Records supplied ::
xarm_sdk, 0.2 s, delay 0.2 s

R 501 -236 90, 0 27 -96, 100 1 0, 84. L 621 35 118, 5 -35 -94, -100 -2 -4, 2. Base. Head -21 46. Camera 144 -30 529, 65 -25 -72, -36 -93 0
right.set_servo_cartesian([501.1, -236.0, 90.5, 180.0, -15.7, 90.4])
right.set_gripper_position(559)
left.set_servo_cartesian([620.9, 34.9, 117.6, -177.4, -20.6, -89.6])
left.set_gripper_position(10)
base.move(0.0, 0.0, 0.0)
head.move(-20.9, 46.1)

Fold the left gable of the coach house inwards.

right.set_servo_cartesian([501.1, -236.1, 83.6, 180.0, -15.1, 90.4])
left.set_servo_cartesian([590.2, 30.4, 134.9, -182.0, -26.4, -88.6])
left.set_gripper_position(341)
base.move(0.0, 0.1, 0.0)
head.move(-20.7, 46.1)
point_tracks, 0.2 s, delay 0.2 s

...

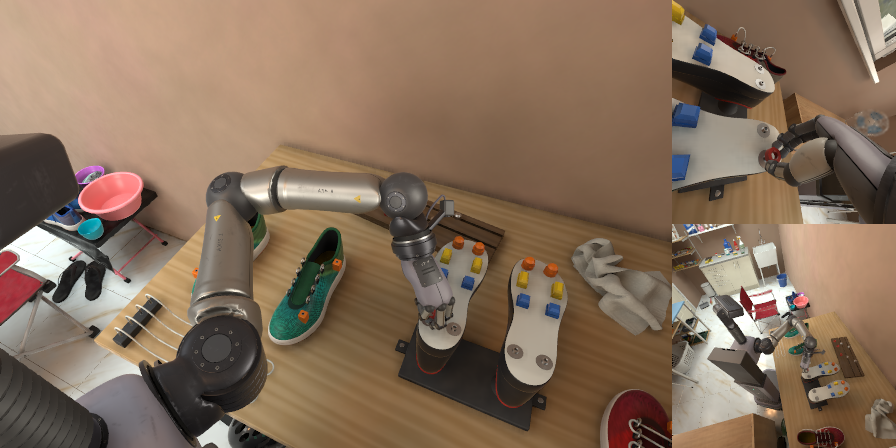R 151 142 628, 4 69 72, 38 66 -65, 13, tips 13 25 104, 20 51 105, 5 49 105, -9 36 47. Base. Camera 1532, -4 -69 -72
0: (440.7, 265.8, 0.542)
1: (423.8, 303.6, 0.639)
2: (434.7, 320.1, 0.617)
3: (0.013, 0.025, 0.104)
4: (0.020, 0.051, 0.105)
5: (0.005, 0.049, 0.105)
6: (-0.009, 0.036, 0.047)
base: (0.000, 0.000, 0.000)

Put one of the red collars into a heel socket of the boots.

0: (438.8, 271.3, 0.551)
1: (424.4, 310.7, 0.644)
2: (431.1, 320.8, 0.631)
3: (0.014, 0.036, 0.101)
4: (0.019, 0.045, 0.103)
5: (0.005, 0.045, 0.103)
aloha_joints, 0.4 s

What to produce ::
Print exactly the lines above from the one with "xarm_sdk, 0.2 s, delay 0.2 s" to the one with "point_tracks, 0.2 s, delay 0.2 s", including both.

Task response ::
xarm_sdk, 0.2 s, delay 0.2 s

R 501 -236 90, 0 27 -96, 100 1 0, 84. L 621 35 118, 5 -35 -94, -100 -2 -4, 2. Base. Head -21 46. Camera 144 -30 529, 65 -25 -72, -36 -93 0
right.set_servo_cartesian([501.1, -236.0, 90.5, 180.0, -15.7, 90.4])
right.set_gripper_position(559)
left.set_servo_cartesian([620.9, 34.9, 117.6, -177.4, -20.6, -89.6])
left.set_gripper_position(10)
base.move(0.0, 0.0, 0.0)
head.move(-20.9, 46.1)

Fold the left gable of the coach house inwards.

right.set_servo_cartesian([501.1, -236.1, 83.6, 180.0, -15.1, 90.4])
left.set_servo_cartesian([590.2, 30.4, 134.9, -182.0, -26.4, -88.6])
left.set_gripper_position(341)
base.move(0.0, 0.1, 0.0)
head.move(-20.7, 46.1)
point_tracks, 0.2 s, delay 0.2 s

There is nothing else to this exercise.